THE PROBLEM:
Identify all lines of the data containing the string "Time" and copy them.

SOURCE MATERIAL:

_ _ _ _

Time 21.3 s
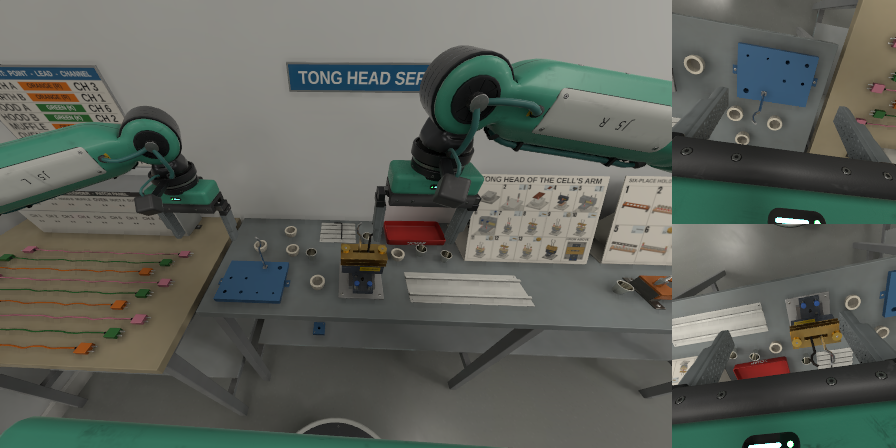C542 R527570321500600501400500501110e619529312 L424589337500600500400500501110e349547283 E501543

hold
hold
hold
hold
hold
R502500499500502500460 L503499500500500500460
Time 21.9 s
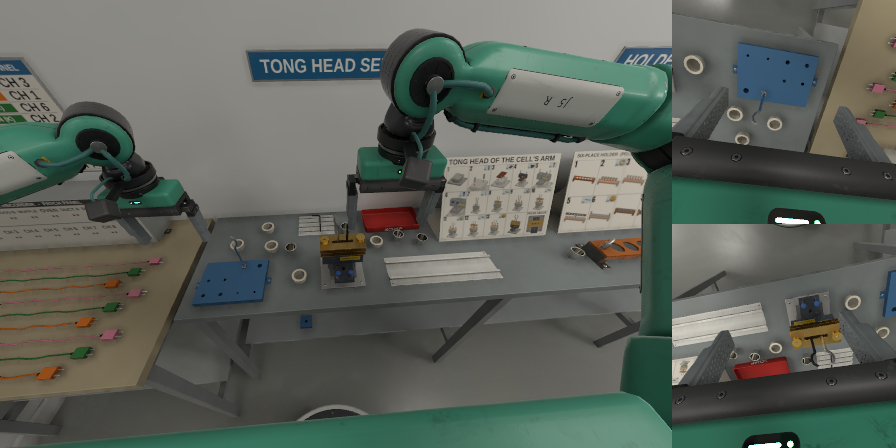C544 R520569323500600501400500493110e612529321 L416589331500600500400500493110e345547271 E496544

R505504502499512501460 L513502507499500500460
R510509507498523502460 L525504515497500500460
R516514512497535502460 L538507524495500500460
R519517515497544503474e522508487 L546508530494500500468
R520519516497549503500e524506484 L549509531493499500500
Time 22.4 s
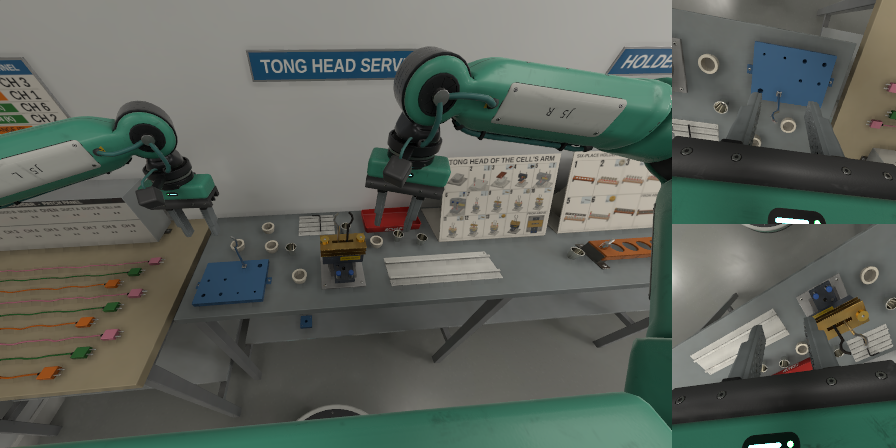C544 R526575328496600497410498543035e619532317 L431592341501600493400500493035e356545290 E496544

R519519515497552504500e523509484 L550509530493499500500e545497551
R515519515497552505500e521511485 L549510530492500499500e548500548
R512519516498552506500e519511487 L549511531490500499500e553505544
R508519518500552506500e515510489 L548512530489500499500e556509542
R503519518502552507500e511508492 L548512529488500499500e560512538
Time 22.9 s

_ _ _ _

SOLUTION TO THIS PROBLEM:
Time 21.3 s
Time 21.9 s
Time 22.4 s
Time 22.9 s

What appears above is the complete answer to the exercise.